Фирма «Уолтер Пенри и помощники, инк.» оперировала на грани закона, впрочем, никогда не переходя ее, поскольку Уолтер Пенри нутром чуял, где кончается закон и начинается беззаконие. Не зря же он защитил диплом по данному предмету в университете Айовы в тысяча девятьсот сорок третьем году. Впрочем, сразу применить полученные знания на практике ему не довелось, поскольку он поступил в ФБР, избежав тем самым тягот армейской жизни и получив возможность честно послужить стране, получая за это приличное вознаграждение.
В пятьдесят четвертом году Пенри вышел в отставку с безупречным послужным списком. Своим начальникам он заявил, что хочет открыть собственное дело, но истинная причина состояла в другом: он занялся промышленным шпионажем для одной фирмы, производящей косметику, и за два месяца заработал больше, чем получил на службе за два года.
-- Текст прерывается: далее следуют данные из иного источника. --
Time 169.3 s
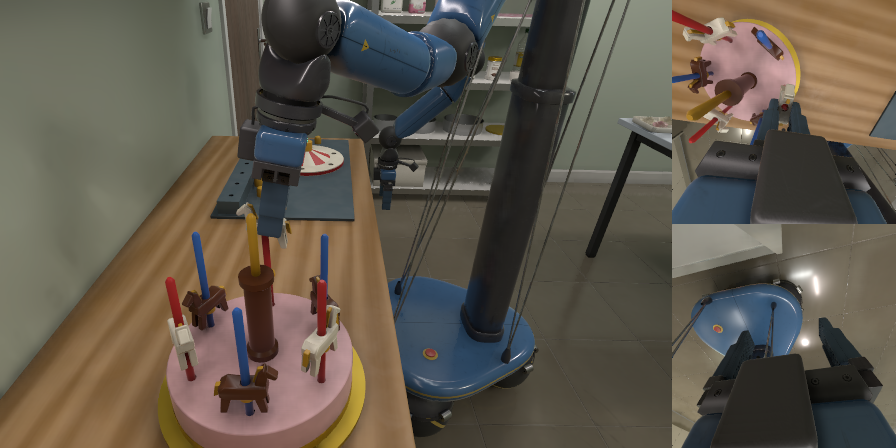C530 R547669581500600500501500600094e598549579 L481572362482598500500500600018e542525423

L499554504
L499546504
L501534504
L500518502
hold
Используя эти деньги как стартовый капитал, Пенри создал компанию со штаб-квартирой в Вашингтоне и отделением в Лос-Анджелесе. Последнее поначалу располагалось в его квартире и состояло из одной сотрудницы: его жены. Теперь-то его домашний телефон не указывался в городском справочнике, но его жена по-прежнему снимала трубку со словами: «Уолтер Пенри и помощники».
Пенри с самого начала знал, чем он намерен заниматься. Различным организациям приходилось совершать малоприятные деяния, и Пенри дал понять, что он готов их выполнить, ежели возникнет такая необходимость. К примеру, как-то в феврале он провел целый день в Далласе, увольняя все руководство электронной фирмы, в то время как президент, основатель и владелец контрольного пакета акций этой фирмы сыграл труса, загорая на пляже в Сапфир-Бич.
Не чурался Пенри и мира политики, работая на обе партии. Тут его сферой являлись расследования, позволяющие получить информацию, которая многим казалась давно утерянной. Его усилиями три потенциальных министра, два демократа и один республиканец, не были приведены к присяге. В другой раз он представил информацию, перекрывшую одному из кандидатов дорогу в Верховный суд.
Из всех клиентов своим фаворитом Пенри полагал толстого старика, который сейчас сидел перед ним, расправляясь с тарелкой куриного мяса и блюдечком тертого сыра. Причин любить старика у Пенри было несколько, не последняя состояла в том, что старик обеспечивал его едва ли не самым большим объемом работы, исправно оплачивая все счета, но главная заключалась в другом: Пенри полагал, что умом и способностью реально смотреть на вещи старик ни в чем не уступал ему самому. Наверное, Пенри удивился бы, узнав, что старик считает его простоватым, но, с другой стороны, он зачислял в эту категорию едва ли не всех.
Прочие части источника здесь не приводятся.